NOW THEREFORE, in consideration of the promises and mutual covenants herein contained, it is
agreed between the Trust and the Adviser as follows:
1. Appointment. The Trust hereby appoints the Adviser to act as investment adviser to
each Fund for the periods and on the terms set forth in this Agreement. The Adviser accepts such
appointment and agrees to furnish the services herein set forth, for the compensation herein
provided.
2. Duties of Adviser. As investment adviser, the Adviser shall: (i) manage the
investment and reinvestment of the assets of each Fund, (ii) continuously review, supervise and
administer the investment program of each Fund, (iii) determine in its discretion, the assets to be
held uninvested, (iv) provide the Trust with records concerning the Adviser’s activities which are
required to be maintained by the Trust and (v) render regular reports to the Trust’s officers and
Board of Trustees concerning the Adviser’s discharge of the foregoing responsibilities. The
Adviser shall discharge the foregoing responsibilities subject to the oversight of the officers and
the Board of Trustees of the Trust and in compliance with the objectives, policies and limitations
1
set forth in each Fund’s then effective prospectus and statement of additional information.
The Adviser shall determine from time to time what securities and other investments will be
purchased, retained, sold or exchanged by each Fund and what portion of the assets of the Fund’s
portfolio will be held in the various securities and other investments in which the Fund invests,
and shall implement those decisions, all subject to the provisions of the Trust’s Declaration of
Trust and By-Laws, as amended from time to time, the 1940 Act, and the applicable rules and
regulations promulgated thereunder by the Securities and Exchange Commission (the “SEC”) and
interpretive guidance issued thereunder by the SEC staff and any other applicable federal and state
law, as well as the investment objectives, policies and restrictions of the Fund referred to above,
and any other specific policies adopted by the Board and communicated to the Adviser. Subject to
applicable provisions of the 1940 Act and direction from the Board, the investment program to be
provided hereunder may entail the investment of all or substantially all of the assets of a Fund in
one or more investment companies. The Adviser shall also provide advice and recommendations with
respect to other aspects of the business and affairs of the Funds, shall exercise voting rights,
rights to consent to corporate action and any other rights pertaining to a Fund’s portfolio
securities subject to such direction as the Board may provide, and shall perform such other
functions of investment management and supervision as may be directed by the Board.

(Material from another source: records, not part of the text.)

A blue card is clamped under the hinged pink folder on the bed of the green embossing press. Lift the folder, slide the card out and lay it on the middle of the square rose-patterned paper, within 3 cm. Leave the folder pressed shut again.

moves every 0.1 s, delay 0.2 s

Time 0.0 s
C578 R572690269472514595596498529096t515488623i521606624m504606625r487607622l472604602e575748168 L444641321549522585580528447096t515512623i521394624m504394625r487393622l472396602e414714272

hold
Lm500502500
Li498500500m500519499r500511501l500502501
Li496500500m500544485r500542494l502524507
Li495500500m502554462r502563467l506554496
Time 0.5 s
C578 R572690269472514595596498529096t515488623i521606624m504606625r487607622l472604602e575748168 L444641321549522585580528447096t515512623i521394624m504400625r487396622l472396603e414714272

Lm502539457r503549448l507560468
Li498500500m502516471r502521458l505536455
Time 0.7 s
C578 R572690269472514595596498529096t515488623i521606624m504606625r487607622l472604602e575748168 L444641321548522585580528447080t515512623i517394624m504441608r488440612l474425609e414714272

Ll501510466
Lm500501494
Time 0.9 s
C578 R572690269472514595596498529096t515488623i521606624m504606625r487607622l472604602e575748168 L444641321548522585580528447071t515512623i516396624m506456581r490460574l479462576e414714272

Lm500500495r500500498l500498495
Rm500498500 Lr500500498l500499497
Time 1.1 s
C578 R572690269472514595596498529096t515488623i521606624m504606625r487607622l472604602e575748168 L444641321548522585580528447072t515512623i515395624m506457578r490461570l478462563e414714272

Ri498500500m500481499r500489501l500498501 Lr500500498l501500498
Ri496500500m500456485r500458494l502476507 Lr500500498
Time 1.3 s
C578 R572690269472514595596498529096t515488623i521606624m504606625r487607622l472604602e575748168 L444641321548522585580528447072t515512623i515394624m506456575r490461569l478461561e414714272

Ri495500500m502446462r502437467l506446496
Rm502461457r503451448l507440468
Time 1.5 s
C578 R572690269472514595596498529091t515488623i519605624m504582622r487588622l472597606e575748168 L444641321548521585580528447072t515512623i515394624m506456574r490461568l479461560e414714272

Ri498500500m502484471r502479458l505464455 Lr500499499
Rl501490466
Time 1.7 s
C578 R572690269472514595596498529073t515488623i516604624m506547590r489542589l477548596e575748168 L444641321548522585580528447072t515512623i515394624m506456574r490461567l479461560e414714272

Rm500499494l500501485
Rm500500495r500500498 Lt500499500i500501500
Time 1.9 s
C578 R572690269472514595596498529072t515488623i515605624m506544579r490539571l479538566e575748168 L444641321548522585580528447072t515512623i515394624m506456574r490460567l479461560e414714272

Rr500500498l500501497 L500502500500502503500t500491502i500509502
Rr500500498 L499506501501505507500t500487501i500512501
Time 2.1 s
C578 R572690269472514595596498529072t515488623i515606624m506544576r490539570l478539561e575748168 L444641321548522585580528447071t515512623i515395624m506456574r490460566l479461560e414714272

3. Portfolio Transactions. The Adviser shall select and monitor the selection of the
brokers or dealers that will execute the purchases and sales of securities for the Funds and is
directed to use its best efforts to ensure that the best available price and most favorable
execution of securities transactions for the Funds are obtained. Subject to policies established
by the Board of Trustees of the Trust and communicated to the Adviser, it is understood that the
Adviser will
2
not be deemed to have acted unlawfully, or to have breached a fiduciary duty to the Trust or
in respect of a Fund, or be in breach of any obligation owing to the Trust or in respect of a Fund
under this Agreement, or otherwise, solely by reason of its having caused a Fund to pay a member of
a securities exchange, a broker or a dealer a commission for effecting a securities transaction for
the Fund in excess of the amount of commission another member of an exchange, broker or dealer
would have charged if the Adviser determines in good faith that the commission paid was reasonable
in relation to the brokerage or research services (as those terms are defined in Section 28(e) of
the Securities Exchange Act of 1934 and interpretive guidance issued by the SEC thereunder)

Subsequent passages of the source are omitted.